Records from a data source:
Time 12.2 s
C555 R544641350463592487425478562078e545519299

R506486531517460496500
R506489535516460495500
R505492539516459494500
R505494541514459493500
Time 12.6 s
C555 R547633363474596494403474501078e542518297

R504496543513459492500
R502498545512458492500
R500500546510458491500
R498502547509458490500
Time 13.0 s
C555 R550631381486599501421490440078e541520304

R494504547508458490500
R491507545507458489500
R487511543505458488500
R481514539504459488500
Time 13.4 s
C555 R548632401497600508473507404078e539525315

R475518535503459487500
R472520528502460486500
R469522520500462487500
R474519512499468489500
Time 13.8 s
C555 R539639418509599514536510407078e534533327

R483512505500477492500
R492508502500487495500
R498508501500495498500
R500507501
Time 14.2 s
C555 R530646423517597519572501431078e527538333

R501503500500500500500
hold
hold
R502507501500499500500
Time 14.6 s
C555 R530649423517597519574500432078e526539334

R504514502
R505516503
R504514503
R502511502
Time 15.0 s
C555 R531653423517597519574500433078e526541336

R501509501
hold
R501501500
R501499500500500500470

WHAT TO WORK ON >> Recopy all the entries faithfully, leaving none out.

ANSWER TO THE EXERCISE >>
Time 12.2 s
C555 R544641350463592487425478562078e545519299

R506486531517460496500
R506489535516460495500
R505492539516459494500
R505494541514459493500
Time 12.6 s
C555 R547633363474596494403474501078e542518297

R504496543513459492500
R502498545512458492500
R500500546510458491500
R498502547509458490500
Time 13.0 s
C555 R550631381486599501421490440078e541520304

R494504547508458490500
R491507545507458489500
R487511543505458488500
R481514539504459488500
Time 13.4 s
C555 R548632401497600508473507404078e539525315

R475518535503459487500
R472520528502460486500
R469522520500462487500
R474519512499468489500
Time 13.8 s
C555 R539639418509599514536510407078e534533327

R483512505500477492500
R492508502500487495500
R498508501500495498500
R500507501
Time 14.2 s
C555 R530646423517597519572501431078e527538333

R501503500500500500500
hold
hold
R502507501500499500500
Time 14.6 s
C555 R530649423517597519574500432078e526539334

R504514502
R505516503
R504514503
R502511502
Time 15.0 s
C555 R531653423517597519574500433078e526541336

R501509501
hold
R501501500
R501499500500500500470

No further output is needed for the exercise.